Machine Learning-Optimized Synthesis of Doped TiO2 with Improved Photocatalytic Performance: A Multi-Step Workflow Supported by Designed Wet-Lab Experiments

Journal of Alloys and Compounds

First Author: bowen.gao

Keywords: machine learning , photocatalysis

Abstract

A paradigm for material synthesis is demonstrated under the guidance of machine learning as well as the designed wet-lab experiments. This work begins with a series of well-tailored experiments, including the synthesis of C/N-codoped TiO2 nanoparticles with exposed anatase {001} facets and its photocatalytic performance evaluations. In advance of applying machine learning, the underlying synergistic effects are revealed and expounded in detail purely based on wet-lab experiments. Then, the idea of active learning is adopted by implementing a multi-step workflow to iterate the experiments around preferred synthesis conditions, and unravel the optimum synthesis parameters with the assistance of machine learning. In this work, the prediction models are built on a solid physical and chemical understanding, rather than a ‘black box approach’. To this end, the designed experiments as well as the bootstrapping technique together guarantee a good prediction with less training.
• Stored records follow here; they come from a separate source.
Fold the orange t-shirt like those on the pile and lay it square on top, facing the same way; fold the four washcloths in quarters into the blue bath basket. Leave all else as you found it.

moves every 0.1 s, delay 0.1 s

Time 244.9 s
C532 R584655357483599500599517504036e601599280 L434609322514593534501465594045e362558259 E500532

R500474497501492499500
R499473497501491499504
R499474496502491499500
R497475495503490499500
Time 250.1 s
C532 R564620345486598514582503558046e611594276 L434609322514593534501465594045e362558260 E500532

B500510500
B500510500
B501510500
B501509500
The compatibility of the artificial neural network and wet-lab experiment also endows the current strategy with several innate advantages. Moreover, controlled experiments with different starting materials were carried out. The results suggest that, in an effort to ensure more accurate predictions, further restrictions could be placed on data collection prior to the stage of introducing machine learning, and the design of wet-lab experiment plays a crucial role in facilitating machine learning. Lastly, the future prospect for machine learning-assisted material synthesis is briefly discussed based on the current work.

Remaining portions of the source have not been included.